Endobronchial ultrasound-guided transbronchial fine-needle aspiration (EBUS-TBFNA) is a minimally invasive procedure often used for the initial diagnosis of lung cancers. The test uses a thin, flexible scope that passes through the mouth and into the lungs to remove a small piece of tissue for evaluation. The test is commonly used because it can provide a rapid cancer diagnosis without the need for an invasive open procedure.
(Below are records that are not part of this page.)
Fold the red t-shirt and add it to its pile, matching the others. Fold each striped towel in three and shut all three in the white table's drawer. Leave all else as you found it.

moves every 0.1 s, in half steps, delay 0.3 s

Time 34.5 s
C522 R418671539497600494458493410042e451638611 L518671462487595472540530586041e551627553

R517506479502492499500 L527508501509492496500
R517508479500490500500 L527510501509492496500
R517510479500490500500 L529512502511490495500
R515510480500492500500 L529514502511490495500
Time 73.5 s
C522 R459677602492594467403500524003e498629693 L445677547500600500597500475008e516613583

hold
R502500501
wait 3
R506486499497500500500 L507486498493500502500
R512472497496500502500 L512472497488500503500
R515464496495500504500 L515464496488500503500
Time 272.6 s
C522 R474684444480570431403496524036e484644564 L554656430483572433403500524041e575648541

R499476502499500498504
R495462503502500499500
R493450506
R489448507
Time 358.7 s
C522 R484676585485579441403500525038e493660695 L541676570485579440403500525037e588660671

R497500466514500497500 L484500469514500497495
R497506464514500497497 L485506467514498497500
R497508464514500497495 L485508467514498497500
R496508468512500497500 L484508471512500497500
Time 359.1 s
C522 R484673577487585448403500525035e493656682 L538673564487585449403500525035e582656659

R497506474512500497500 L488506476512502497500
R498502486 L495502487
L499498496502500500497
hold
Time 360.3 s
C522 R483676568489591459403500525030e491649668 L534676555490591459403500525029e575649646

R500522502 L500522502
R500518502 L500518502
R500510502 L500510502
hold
“The EBUS-TBFNA procedure is a diagnostic tool for lung cancer that yields proven results,” says Lester Layfield, MD, professor and chair of the department of pathology and anatomical sciences at the MU School of Medicine and lead author of a study recently published in the Journal of the American Society of Cytopathology.1 “The test categorizes the results as ‘benign,’ ‘non-diagnostic,’ ‘atypical,’ ‘suspicious for malignancy,’ or ‘malignant.’ Our goal with this study was to understand the risk of cancer associated with each category.”
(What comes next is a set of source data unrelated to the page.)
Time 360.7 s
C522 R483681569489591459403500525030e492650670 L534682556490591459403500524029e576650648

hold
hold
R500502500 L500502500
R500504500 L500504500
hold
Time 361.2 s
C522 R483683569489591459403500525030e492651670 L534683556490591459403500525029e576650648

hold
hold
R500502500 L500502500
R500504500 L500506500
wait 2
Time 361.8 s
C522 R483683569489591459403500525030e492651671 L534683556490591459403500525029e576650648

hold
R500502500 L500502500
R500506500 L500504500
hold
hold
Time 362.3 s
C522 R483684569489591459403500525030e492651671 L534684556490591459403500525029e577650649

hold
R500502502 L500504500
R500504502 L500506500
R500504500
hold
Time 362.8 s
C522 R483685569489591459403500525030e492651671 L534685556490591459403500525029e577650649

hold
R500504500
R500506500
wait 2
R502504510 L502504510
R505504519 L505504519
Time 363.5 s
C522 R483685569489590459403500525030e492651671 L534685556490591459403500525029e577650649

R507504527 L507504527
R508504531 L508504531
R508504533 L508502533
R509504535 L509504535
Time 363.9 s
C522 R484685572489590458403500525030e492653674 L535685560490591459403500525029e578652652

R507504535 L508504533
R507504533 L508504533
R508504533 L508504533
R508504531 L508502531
Layfield’s research team evaluated information from 136 patients who received a diagnosis following the EBUS-TBFNA procedure. The same patients then had an open surgical procedure to confirm whether the tissue was cancerous or benign.
Researchers found that the EBUS-TBFNA tool provided an accurate positive diagnosis of lung cancer 84% of the time and an accurate negative diagnosis of lung cancer 68% of the time. The study also provided the research team with an estimation of malignancy risks for each category, which may help doctors offer patients enhanced care and counseling, Layfield says.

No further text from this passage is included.